Passion Fruit Allergy Test

£33.00

Description

Passion Fruit Allergy Test

Code: f294
Latin name: Passiflora edulis
Source material: Fruit pulp
Family: Passifloraceae
Common names: Passion fruit, Granadilla, Grenadilla, Maypop, Apricot vine, Passion vine
Synonyms: Passiflora edulis flavicarpa

Passion fruit is a food, which may result in allergy symptoms in sensitised individuals.

(Not to be confused with other, closely-related members of the genus)

Passiflora caeulea
Passiflora foetida
Passiflora incarnata
Passiflora quandrangularis
Passiflora pulchella
Passiflora alata
Passiflora herba

Passion Fruit Allergy Test: Allergen Exposure

The passion fruit vine is a woody, climbing, evergreen perennial, growing up to 9 m tall. The nearly round or ovoid fruit, 4-7.5 cm wide, has a tough, smooth, waxy rind, ranging from dark-purple with white flecks to light-yellow or orange.

Under a thin layer of white pith is a cavity with an aromatic mass of membranous sacs filled with orange-coloured, pulpy juice, and as many as 250 small, hard, pitted seeds. The flavour is musky and sub-acid to acid and can probably be compared most closely to guava.

Passion fruit is grown in much of the tropical and subtropical world, including Brazil, Australia, New Zealand, Israel, Jamaica, South Africa, Malaya, Fiji and Hawaii. However, the plant has proved significantly disease-prone, retarding the development of plantations and commercial markets.
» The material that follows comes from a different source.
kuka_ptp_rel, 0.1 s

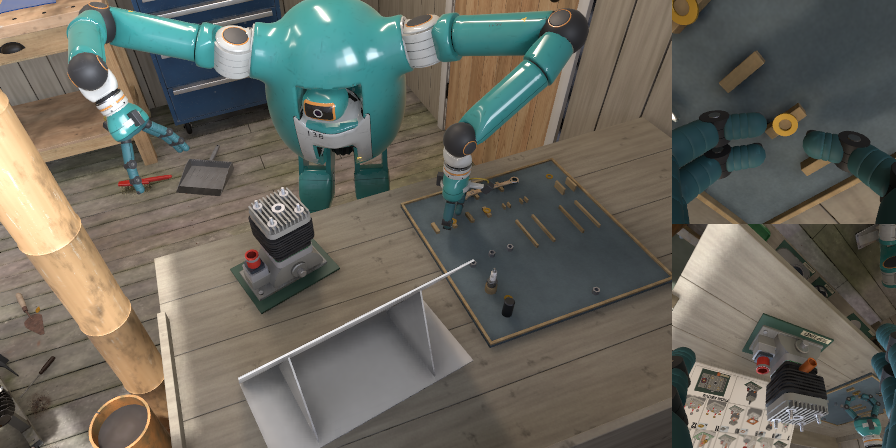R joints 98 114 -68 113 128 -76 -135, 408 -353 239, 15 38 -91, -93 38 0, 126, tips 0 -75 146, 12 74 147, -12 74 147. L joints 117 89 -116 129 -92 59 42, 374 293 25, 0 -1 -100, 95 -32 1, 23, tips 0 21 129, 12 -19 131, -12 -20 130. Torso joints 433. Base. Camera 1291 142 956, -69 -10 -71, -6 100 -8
The fruit is usually used for flavouring other foods, but it can be eaten on its own, raw or cooked. It is normally allowed to wrinkle and develop sweetness. It is juiced, made into syrup or used in sauces, cakes, etc. In some countries it is the source of speciality products such as passion fruit ice cream and bottled cocktails. An edible oil is obtained from the seed.

The pulp of the fruit is stimulant and tonic.

Passion Fruit Allergy Test: Allergen Description

No allergens from this plant have yet been characterised.

A class I chitinase has been reported to be present in the pulp of passion fruit.

A hevein-like protein has been detected.

Passion Fruit Allergy Test: Potential Cross-Reactivity

Extensive cross-reactivity between the different individual species of the genus could be expected, but has not been formally evaluated.

A class I chitinase has been reported to be the relevant protein linked to cross-reactions in latex-fruit allergy syndrome, which includes passion fruit, cherimoya, kiwi, papaya, mango, tomato and wheat.

Clinically relevant cross-reactivity between latex and passion fruit has been documented.

In children, cross-reactivity has been reported among apricot, avocado, banana, cherry, chestnut, grape, kiwi, papaya, passion fruit, peach and pineapple.

Healthcare providers who have coexisting risk factors, such as atopy and food allergies (chestnut, banana, avocado, passion fruit, celery, potato, and peach) are at an even greater risk of severe allergic reactions following repeated latex exposure.

Passion Fruit Allergy Test: Clinical Experience

Passion fruit may occasionally induce symptoms of food allergy in sensitised individuals, and more frequently in latex-allergic individuals.

A 36-year-old patient reportedly experienced generalised urticaria, oropharyngeal pruritus, tongue swelling, dysphagia, dysphonia, cough, rhinorrhea, sneezing, lacrimation, and ocular itching immediately after drinking a can of mango and passion fruit juice.

Other reactions

A 34-year-old female developed severe nausea, vomiting, drowsiness, prolonged QTc interval on her ECG, and episodes of non-sustained ventricular tachycardia following self-administration of the herbal remedy Passiflora incarnata (related to P. edulis, but with bioactivity) in therapeutic doses.

Vasculitis associated with an herbal preparation containing Passiflora extract has been reported.